QUACKING CADDY AD CRACKS UP - Cadillac has been trying to "lighten up" its advertising in the last few years in the hopes of appealing more hip. Remember the talking duck that escorted the Catera to market (it died a merciful death confessed one Caddy insider). And last year, to launch the new Seville, Cadillac tapped an actor from Seinfeld to star in the ads that said, "It's What's Next." Critics have said the ads try a bit too hard for hipness. It may not be a surprise then that Caddy has recently gone beyond its usual ad agency resource, DMB&B/Detroit, to the Los Angeles office of that agency as well as to a New York agency it previously was not doing business with.

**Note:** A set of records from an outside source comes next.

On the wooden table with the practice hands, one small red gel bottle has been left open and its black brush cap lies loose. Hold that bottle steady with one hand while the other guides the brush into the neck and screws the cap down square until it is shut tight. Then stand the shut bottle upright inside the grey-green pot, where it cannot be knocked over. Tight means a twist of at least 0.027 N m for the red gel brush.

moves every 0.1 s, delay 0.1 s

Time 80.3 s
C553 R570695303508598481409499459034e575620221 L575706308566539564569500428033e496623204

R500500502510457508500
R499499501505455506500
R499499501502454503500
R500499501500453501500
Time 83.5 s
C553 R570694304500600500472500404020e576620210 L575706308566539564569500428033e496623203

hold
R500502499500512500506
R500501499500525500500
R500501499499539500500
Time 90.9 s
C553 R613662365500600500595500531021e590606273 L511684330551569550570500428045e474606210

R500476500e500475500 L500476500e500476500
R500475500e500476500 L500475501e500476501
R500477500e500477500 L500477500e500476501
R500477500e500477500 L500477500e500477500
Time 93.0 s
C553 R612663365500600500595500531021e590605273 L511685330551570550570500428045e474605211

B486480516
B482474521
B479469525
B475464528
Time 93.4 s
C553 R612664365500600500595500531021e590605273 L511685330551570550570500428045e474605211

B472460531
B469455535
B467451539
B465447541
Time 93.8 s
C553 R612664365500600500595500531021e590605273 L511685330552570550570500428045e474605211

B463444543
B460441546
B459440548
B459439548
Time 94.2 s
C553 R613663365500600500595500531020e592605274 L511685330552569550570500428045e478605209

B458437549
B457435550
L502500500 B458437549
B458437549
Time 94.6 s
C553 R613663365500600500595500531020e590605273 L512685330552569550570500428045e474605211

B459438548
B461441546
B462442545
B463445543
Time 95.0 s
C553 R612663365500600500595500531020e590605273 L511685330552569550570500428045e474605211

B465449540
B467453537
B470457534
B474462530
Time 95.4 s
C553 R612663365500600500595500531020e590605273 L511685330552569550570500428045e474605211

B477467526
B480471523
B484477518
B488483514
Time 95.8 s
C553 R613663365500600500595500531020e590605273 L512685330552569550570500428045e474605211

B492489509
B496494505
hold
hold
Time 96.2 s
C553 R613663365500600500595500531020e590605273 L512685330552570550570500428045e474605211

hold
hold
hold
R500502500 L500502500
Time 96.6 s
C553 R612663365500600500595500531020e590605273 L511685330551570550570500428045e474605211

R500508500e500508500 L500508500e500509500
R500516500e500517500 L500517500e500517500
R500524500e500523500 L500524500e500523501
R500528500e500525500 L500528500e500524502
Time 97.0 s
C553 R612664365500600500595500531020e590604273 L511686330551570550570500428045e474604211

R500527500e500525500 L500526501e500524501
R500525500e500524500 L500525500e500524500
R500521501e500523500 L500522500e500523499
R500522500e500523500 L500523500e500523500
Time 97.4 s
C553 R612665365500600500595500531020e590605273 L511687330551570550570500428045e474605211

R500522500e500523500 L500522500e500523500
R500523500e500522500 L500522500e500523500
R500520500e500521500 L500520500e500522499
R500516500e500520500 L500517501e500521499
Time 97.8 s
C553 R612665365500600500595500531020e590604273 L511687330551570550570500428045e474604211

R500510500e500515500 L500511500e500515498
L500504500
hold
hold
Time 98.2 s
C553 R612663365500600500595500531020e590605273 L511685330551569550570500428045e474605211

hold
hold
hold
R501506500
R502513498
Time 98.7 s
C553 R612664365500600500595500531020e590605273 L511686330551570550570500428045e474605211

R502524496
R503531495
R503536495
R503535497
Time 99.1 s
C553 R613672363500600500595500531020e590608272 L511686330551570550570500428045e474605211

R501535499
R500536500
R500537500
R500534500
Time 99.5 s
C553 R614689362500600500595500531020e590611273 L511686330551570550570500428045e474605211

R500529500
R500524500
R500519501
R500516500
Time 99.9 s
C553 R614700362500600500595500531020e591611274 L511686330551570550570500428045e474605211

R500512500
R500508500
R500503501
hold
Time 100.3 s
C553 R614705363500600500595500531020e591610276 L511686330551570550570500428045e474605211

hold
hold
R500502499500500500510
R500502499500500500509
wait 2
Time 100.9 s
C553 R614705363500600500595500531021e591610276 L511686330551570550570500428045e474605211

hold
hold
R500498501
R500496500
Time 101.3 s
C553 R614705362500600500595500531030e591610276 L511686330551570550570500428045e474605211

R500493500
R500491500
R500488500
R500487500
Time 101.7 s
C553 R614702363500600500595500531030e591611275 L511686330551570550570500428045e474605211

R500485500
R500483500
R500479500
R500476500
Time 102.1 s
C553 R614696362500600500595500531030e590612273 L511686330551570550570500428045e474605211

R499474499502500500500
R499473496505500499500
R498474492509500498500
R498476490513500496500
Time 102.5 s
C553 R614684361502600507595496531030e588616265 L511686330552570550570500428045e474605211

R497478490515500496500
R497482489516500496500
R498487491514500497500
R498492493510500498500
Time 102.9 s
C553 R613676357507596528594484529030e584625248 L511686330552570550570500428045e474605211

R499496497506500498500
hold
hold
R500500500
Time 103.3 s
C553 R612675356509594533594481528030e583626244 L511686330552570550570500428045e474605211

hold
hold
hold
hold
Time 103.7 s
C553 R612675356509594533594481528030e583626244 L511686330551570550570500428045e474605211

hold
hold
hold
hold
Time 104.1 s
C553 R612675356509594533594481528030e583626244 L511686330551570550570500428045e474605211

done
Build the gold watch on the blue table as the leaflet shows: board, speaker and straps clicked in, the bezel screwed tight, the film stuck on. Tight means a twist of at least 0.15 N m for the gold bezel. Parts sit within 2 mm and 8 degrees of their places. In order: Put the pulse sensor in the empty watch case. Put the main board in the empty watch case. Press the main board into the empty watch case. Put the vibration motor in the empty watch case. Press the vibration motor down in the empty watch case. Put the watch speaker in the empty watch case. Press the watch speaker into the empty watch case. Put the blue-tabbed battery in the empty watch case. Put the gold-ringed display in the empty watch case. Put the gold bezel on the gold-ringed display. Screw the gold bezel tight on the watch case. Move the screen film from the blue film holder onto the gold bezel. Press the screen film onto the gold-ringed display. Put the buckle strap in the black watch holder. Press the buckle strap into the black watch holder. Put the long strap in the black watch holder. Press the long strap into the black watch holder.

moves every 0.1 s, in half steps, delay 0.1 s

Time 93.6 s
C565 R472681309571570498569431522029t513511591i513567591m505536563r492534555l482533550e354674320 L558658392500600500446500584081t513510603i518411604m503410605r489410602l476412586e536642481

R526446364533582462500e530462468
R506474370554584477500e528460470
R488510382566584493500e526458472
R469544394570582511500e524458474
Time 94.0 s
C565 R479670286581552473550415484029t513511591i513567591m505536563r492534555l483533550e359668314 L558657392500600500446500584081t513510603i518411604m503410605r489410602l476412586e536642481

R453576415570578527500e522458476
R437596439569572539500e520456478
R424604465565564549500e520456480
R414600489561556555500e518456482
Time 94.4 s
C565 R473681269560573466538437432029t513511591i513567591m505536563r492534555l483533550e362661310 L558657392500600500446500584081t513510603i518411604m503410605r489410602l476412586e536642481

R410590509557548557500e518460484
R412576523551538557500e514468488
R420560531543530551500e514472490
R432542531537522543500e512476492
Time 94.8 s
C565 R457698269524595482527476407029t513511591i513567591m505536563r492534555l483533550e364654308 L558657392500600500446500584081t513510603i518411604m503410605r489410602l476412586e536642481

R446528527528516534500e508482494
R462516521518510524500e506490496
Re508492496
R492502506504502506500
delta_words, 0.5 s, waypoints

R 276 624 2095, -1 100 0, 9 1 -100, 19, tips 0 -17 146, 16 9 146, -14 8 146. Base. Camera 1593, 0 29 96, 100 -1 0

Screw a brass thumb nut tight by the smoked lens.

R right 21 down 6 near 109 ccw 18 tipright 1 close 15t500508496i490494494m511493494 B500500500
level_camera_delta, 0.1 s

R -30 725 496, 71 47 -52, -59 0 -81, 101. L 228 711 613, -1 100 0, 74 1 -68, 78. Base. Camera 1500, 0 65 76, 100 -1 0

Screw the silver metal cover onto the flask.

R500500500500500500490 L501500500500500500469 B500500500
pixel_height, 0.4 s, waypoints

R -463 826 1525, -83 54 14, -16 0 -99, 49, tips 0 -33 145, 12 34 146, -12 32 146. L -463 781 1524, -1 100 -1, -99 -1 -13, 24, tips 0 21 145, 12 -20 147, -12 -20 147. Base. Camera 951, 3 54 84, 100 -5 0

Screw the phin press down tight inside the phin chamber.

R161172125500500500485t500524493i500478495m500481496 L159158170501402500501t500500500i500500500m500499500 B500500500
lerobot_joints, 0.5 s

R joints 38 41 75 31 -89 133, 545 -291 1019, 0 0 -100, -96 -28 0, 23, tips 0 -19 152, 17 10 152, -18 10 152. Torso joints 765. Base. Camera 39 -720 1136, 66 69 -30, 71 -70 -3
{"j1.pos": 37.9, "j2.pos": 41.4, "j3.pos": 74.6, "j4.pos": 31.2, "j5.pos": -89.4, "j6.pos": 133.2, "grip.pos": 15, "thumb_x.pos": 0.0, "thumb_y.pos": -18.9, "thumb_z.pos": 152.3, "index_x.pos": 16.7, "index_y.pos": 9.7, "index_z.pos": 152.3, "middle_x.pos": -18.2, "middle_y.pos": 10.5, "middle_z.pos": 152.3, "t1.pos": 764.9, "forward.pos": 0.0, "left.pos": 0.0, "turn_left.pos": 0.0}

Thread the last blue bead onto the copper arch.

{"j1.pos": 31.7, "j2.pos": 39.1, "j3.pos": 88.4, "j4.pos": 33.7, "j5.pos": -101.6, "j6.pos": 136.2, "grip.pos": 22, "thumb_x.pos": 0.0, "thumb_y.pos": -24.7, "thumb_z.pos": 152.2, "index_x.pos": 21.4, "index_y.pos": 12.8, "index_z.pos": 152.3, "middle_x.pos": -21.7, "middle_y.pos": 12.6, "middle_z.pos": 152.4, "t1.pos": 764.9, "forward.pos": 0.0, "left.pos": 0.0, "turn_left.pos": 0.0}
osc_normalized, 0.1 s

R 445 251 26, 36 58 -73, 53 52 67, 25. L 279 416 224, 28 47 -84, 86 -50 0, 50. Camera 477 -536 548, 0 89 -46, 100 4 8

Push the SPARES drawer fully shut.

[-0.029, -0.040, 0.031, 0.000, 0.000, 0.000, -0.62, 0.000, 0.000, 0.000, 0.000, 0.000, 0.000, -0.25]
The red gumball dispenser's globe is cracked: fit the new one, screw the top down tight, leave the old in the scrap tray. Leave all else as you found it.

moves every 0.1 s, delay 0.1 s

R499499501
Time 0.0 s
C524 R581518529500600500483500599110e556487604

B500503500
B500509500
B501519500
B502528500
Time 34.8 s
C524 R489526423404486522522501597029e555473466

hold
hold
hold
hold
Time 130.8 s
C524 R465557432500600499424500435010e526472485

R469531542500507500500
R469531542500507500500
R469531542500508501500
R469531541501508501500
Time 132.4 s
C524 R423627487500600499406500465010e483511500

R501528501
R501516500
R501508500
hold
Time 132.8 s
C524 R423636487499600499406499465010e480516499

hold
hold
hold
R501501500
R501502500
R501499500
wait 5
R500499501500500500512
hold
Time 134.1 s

Ads this year for Cadillac, said head of North American Operations Ronald Zarella, will be "more demonstrative in showing product benefits and to convey the marriage of art and science idea."

- David Kiley

 

THE RETURN OF THE Z-CAR - The legendary Nissan Z may be heading for a comeback. A retro-looking version of the 2-seat sports car took its bows at the North American International Auto Show Tuesday. "This is not an exercise in nostalgia," said chief designer Jerry Hirshberg. "Rather, it's a fresh riff on an old tune. For now, Nissan officials stress that it's nothing but a concept car, but the reincarnated Z-car just may wind up in a dealer showroom sometime soon. A final decision is likely to be made by April, and production could begin within as little as 12 to 18 months. Several critical details have yet to be locked in place. Nissan's not sure whether to go with a V-6 or a high-performance 4-cylinder powerplant. "Our engine choice determines pricing," notes Nissan's top American executive, Mike Seergy. The goal is to keep the cost down below $25,000, roughly the same as the price-in inflation-adjusted dollars-the original Z-car cost nearly 30 years ago. It's also not clear if the car will be a true 2-seater, or delivered in 2+2 trim.